I often hear entrepreneurs say that their company produces/records a lot of data every day, although they haven't figured out how to use the data for the time being, but they're saving it all. They often say that through these data their products/services will be greatly improved, as if the data is the company's savior. I don't want to talk about the right thing, but I want to explain two common misconceptions about big data here:
Data is not equal to information
People often use data and information as synonyms. In fact, the data refers to a raw data point (whether through numbers, text, pictures or video, etc.), the information is directly linked to the content, need to have information (informative). The more data, not necessarily can represent the more information, more can represent the information will be increased in proportion. Let's look at two simple examples:
Backup。 Many people are now regularly backing up their hard drives.
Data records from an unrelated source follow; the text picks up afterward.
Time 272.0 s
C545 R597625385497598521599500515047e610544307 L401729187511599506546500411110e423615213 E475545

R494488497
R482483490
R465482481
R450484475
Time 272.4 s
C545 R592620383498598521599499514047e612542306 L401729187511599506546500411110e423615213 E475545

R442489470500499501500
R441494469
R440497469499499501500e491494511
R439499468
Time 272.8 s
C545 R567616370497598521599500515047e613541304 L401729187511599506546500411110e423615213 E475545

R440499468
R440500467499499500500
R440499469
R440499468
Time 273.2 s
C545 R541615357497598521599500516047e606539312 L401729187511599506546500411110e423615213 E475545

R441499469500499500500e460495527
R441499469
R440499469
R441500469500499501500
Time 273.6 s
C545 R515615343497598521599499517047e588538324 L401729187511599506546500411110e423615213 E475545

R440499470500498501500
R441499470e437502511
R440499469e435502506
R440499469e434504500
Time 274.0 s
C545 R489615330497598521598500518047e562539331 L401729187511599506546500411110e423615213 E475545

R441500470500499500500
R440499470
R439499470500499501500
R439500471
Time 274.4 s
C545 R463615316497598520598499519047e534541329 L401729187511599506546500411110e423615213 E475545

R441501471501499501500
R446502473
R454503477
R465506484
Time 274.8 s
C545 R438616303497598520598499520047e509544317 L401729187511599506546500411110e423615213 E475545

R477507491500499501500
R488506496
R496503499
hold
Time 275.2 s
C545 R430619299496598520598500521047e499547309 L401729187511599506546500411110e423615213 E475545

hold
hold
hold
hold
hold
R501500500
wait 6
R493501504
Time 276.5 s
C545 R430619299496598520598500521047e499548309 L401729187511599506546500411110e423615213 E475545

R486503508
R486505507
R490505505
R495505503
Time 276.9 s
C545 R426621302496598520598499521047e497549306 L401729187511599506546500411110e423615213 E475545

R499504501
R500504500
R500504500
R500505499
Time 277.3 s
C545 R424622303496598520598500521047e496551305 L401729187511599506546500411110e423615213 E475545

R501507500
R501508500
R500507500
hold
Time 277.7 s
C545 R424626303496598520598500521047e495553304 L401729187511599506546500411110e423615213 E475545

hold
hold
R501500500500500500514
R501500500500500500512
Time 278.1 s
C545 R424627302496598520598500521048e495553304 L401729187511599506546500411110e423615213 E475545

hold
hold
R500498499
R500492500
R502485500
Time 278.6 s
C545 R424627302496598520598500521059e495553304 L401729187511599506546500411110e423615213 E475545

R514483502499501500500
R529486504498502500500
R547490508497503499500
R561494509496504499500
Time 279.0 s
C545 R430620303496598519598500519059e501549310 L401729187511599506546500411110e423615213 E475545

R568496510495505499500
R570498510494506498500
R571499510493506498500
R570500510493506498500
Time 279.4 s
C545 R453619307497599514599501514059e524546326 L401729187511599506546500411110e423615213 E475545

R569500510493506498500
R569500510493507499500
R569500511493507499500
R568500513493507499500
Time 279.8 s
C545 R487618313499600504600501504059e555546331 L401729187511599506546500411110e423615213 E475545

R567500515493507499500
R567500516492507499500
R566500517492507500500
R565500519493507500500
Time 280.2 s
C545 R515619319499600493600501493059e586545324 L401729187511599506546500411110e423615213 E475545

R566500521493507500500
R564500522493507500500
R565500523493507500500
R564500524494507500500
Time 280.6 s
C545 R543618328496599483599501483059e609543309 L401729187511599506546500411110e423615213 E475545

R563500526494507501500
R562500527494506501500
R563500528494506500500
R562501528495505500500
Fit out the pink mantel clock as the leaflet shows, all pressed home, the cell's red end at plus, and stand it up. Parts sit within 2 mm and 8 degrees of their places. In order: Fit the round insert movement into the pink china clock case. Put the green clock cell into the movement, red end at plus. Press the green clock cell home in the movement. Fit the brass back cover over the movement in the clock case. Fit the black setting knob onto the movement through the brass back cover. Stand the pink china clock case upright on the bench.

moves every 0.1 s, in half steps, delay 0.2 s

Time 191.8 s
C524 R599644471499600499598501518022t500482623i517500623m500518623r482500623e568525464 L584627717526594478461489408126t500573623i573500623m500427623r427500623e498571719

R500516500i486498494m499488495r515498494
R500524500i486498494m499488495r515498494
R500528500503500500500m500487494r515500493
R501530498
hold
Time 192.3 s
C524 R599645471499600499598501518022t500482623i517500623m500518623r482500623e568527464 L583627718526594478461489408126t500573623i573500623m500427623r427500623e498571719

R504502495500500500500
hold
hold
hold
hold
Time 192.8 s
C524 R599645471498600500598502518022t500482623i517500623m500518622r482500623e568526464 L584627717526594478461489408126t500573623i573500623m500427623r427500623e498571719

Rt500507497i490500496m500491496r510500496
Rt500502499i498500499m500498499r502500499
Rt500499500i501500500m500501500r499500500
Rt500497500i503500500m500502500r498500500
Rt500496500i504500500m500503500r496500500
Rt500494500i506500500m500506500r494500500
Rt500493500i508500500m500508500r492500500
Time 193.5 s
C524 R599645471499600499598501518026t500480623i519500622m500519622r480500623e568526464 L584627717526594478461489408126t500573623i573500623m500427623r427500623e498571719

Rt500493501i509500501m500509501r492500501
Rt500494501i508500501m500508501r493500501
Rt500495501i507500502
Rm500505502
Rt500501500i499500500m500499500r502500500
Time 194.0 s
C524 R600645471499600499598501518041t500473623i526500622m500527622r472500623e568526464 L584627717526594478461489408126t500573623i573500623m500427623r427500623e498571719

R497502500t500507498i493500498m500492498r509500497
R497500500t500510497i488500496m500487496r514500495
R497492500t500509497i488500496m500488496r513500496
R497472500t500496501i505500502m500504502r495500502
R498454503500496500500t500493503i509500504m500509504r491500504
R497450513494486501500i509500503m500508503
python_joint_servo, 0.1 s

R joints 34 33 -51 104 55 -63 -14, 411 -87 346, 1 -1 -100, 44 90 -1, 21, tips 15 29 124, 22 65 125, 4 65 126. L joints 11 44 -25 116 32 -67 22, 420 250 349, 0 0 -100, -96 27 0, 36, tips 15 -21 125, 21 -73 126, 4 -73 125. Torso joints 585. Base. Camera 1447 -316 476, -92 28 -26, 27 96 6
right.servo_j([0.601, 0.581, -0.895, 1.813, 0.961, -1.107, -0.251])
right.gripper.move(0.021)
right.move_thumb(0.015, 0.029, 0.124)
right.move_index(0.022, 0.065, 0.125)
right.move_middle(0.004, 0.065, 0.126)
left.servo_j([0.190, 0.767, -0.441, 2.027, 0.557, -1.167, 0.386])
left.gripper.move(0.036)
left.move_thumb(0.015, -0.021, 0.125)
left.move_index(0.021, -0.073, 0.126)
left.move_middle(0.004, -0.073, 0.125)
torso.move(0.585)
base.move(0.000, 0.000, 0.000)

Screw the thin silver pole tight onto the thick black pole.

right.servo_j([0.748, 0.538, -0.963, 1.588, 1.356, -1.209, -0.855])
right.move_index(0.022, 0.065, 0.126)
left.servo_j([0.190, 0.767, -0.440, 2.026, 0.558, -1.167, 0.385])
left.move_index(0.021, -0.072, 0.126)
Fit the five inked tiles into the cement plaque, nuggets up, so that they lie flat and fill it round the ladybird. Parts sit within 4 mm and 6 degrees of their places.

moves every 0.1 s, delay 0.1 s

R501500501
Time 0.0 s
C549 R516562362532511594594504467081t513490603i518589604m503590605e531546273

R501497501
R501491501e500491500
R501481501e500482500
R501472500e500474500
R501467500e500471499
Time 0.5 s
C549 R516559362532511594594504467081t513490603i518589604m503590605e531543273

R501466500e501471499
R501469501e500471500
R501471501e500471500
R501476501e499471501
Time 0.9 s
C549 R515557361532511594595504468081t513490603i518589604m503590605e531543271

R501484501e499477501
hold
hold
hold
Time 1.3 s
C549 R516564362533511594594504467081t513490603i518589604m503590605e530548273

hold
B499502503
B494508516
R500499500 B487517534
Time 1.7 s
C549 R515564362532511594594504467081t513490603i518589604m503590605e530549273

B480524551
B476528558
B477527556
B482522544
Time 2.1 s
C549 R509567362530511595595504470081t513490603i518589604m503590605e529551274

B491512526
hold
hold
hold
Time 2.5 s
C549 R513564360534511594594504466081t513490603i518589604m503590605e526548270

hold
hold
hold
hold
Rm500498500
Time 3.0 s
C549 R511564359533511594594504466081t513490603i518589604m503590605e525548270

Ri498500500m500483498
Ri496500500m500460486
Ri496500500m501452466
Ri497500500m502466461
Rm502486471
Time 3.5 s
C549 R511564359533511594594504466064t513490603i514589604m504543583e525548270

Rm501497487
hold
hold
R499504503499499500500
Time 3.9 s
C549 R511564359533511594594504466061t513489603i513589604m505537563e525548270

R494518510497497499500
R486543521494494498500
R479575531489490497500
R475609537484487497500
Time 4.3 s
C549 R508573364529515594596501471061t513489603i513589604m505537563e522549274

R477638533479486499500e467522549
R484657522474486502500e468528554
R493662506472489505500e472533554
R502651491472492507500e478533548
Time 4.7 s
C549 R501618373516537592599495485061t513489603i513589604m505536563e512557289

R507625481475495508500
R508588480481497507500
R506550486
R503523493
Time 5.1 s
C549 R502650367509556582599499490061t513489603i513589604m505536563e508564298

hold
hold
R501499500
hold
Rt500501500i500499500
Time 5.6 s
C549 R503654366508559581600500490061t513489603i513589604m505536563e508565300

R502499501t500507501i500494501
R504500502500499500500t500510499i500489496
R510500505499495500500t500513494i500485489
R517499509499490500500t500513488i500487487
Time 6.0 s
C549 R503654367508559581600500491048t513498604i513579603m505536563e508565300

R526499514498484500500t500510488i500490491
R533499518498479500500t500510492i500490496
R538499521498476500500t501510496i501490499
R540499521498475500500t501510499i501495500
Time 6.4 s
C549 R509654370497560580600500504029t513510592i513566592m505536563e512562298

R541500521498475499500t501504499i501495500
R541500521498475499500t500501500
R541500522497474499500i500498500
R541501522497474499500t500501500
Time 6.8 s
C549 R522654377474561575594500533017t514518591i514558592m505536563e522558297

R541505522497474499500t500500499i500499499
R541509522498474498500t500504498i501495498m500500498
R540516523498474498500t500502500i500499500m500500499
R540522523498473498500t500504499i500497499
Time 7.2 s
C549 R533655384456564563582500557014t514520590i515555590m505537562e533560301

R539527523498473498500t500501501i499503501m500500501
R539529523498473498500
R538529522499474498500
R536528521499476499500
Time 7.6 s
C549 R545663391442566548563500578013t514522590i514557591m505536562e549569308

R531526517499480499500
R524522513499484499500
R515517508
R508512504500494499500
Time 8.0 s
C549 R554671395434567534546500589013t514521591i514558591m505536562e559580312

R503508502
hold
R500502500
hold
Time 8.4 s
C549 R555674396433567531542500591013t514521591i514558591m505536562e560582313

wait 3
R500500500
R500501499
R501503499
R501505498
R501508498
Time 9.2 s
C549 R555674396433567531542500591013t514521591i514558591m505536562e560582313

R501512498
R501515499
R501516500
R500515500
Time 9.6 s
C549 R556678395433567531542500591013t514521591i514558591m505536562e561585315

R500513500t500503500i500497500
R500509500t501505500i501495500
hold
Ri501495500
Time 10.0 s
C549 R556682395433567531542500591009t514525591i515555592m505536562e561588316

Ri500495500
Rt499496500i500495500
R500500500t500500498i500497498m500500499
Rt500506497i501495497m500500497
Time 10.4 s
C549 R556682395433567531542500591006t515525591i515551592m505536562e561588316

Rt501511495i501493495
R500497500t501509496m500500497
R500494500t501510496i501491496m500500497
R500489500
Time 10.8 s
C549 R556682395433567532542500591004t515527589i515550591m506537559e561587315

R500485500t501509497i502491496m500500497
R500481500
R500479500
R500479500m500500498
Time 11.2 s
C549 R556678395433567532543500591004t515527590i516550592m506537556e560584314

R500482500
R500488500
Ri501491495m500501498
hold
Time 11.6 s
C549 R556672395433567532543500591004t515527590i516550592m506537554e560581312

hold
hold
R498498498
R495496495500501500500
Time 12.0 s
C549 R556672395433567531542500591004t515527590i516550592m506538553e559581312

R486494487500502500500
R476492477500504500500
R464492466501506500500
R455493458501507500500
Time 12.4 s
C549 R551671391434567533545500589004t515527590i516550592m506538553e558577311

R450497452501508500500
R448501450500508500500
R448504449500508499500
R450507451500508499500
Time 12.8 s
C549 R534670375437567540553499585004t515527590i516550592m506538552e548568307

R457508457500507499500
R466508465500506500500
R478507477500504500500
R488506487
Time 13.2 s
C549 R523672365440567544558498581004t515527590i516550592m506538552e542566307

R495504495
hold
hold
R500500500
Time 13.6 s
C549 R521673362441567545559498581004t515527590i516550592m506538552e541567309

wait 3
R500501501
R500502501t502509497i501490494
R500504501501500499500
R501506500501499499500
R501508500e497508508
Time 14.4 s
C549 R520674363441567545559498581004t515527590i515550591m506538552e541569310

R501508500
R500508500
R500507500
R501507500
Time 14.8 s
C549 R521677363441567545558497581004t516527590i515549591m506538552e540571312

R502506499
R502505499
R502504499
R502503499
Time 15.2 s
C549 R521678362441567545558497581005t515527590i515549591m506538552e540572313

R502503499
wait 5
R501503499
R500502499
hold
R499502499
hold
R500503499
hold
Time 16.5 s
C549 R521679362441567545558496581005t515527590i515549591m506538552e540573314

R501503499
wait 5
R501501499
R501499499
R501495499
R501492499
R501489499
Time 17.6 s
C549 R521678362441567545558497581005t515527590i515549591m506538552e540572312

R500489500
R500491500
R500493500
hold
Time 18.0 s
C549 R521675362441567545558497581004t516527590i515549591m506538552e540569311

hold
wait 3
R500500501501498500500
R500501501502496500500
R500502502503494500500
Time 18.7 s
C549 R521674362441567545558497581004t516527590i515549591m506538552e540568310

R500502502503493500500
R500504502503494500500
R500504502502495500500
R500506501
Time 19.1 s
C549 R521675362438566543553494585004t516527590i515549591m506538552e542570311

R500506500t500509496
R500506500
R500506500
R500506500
This is not a lot to explain, each backup will create a new set of data, but the information does not increase.
Information on multiple social networking sites. Many of us are active on a number of social networking sites, and the more we have on social networking sites, the more data we get, and the more information we get, but not proportionately. Not only are we forwarding friends ' tweets (or content on other social networking sites) to each other, but also because many of them are very similar, and some of them are very similar to each other, although the text is different.
Second, the information is not equal to Wisdom (Insight)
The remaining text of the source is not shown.